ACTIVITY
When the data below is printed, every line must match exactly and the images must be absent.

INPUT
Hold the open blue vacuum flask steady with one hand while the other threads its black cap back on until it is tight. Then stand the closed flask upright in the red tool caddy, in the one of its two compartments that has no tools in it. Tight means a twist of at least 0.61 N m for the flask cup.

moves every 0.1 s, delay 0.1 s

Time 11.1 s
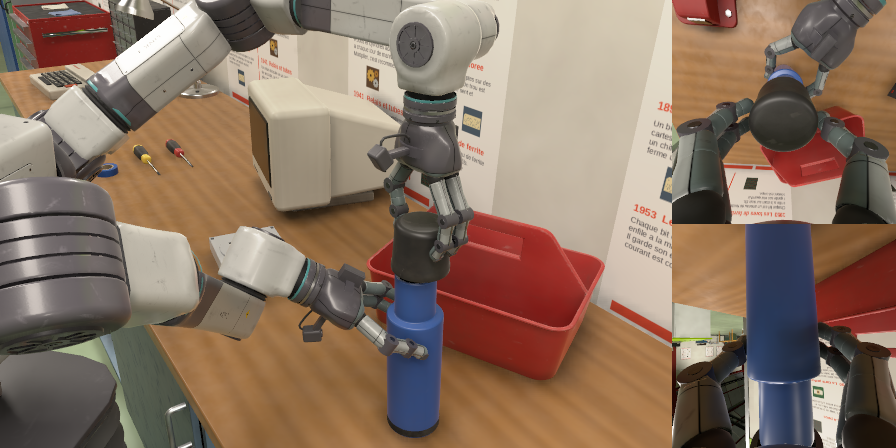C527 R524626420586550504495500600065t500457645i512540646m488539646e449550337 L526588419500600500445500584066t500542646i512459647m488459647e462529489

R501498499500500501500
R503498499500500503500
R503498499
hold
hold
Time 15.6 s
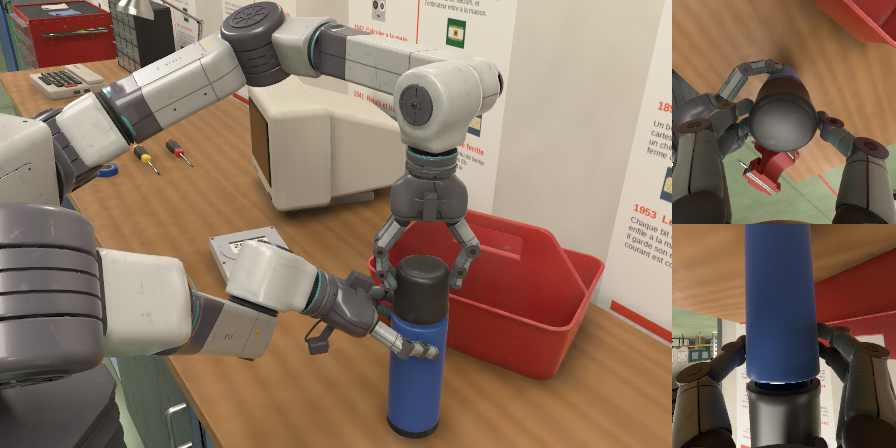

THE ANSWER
Hold the open blue vacuum flask steady with one hand while the other threads its black cap back on until it is tight. Then stand the closed flask upright in the red tool caddy, in the one of its two compartments that has no tools in it. Tight means a twist of at least 0.61 N m for the flask cup.

moves every 0.1 s, delay 0.1 s

Time 11.1 s
C527 R524626420586550504495500600065t500457645i512540646m488539646e449550337 L526588419500600500445500584066t500542646i512459647m488459647e462529489

R501498499500500501500
R503498499500500503500
R503498499
hold
hold
Time 15.6 s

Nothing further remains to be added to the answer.